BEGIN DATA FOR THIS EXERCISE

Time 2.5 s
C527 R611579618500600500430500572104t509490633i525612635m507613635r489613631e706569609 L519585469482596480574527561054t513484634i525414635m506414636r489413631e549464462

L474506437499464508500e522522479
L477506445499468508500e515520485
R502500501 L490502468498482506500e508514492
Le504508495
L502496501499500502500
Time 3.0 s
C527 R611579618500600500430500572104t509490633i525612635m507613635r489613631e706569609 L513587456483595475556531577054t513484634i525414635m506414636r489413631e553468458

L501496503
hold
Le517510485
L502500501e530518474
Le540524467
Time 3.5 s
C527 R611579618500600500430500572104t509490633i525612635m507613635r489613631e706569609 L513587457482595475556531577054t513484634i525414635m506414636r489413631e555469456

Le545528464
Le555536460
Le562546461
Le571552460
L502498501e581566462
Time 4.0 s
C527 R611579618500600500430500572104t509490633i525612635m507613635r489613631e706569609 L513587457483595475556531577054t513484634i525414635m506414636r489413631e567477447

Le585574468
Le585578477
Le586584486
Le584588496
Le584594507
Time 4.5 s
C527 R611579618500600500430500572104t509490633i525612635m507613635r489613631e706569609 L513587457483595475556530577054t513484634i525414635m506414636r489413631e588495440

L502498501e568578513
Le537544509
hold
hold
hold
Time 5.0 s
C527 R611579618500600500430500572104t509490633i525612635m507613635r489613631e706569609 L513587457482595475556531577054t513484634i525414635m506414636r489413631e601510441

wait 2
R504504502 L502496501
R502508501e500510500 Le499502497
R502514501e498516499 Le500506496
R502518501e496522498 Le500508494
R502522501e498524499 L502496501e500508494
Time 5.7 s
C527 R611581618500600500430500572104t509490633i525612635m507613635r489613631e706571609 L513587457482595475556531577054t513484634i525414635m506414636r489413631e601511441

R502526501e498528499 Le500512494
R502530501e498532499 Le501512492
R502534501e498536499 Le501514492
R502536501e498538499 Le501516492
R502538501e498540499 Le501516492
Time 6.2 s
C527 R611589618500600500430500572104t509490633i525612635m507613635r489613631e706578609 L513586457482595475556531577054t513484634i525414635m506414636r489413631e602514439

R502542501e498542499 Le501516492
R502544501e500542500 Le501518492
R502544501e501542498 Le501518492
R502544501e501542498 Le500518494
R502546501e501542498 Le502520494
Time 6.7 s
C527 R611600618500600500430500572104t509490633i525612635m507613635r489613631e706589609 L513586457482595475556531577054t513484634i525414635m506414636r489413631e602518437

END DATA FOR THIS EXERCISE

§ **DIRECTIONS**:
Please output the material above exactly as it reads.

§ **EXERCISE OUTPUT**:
Time 2.5 s
C527 R611579618500600500430500572104t509490633i525612635m507613635r489613631e706569609 L519585469482596480574527561054t513484634i525414635m506414636r489413631e549464462

L474506437499464508500e522522479
L477506445499468508500e515520485
R502500501 L490502468498482506500e508514492
Le504508495
L502496501499500502500
Time 3.0 s
C527 R611579618500600500430500572104t509490633i525612635m507613635r489613631e706569609 L513587456483595475556531577054t513484634i525414635m506414636r489413631e553468458

L501496503
hold
Le517510485
L502500501e530518474
Le540524467
Time 3.5 s
C527 R611579618500600500430500572104t509490633i525612635m507613635r489613631e706569609 L513587457482595475556531577054t513484634i525414635m506414636r489413631e555469456

Le545528464
Le555536460
Le562546461
Le571552460
L502498501e581566462
Time 4.0 s
C527 R611579618500600500430500572104t509490633i525612635m507613635r489613631e706569609 L513587457483595475556531577054t513484634i525414635m506414636r489413631e567477447

Le585574468
Le585578477
Le586584486
Le584588496
Le584594507
Time 4.5 s
C527 R611579618500600500430500572104t509490633i525612635m507613635r489613631e706569609 L513587457483595475556530577054t513484634i525414635m506414636r489413631e588495440

L502498501e568578513
Le537544509
hold
hold
hold
Time 5.0 s
C527 R611579618500600500430500572104t509490633i525612635m507613635r489613631e706569609 L513587457482595475556531577054t513484634i525414635m506414636r489413631e601510441

wait 2
R504504502 L502496501
R502508501e500510500 Le499502497
R502514501e498516499 Le500506496
R502518501e496522498 Le500508494
R502522501e498524499 L502496501e500508494
Time 5.7 s
C527 R611581618500600500430500572104t509490633i525612635m507613635r489613631e706571609 L513587457482595475556531577054t513484634i525414635m506414636r489413631e601511441

R502526501e498528499 Le500512494
R502530501e498532499 Le501512492
R502534501e498536499 Le501514492
R502536501e498538499 Le501516492
R502538501e498540499 Le501516492
Time 6.2 s
C527 R611589618500600500430500572104t509490633i525612635m507613635r489613631e706578609 L513586457482595475556531577054t513484634i525414635m506414636r489413631e602514439

R502542501e498542499 Le501516492
R502544501e500542500 Le501518492
R502544501e501542498 Le501518492
R502544501e501542498 Le500518494
R502546501e501542498 Le502520494
Time 6.7 s
C527 R611600618500600500430500572104t509490633i525612635m507613635r489613631e706589609 L513586457482595475556531577054t513484634i525414635m506414636r489413631e602518437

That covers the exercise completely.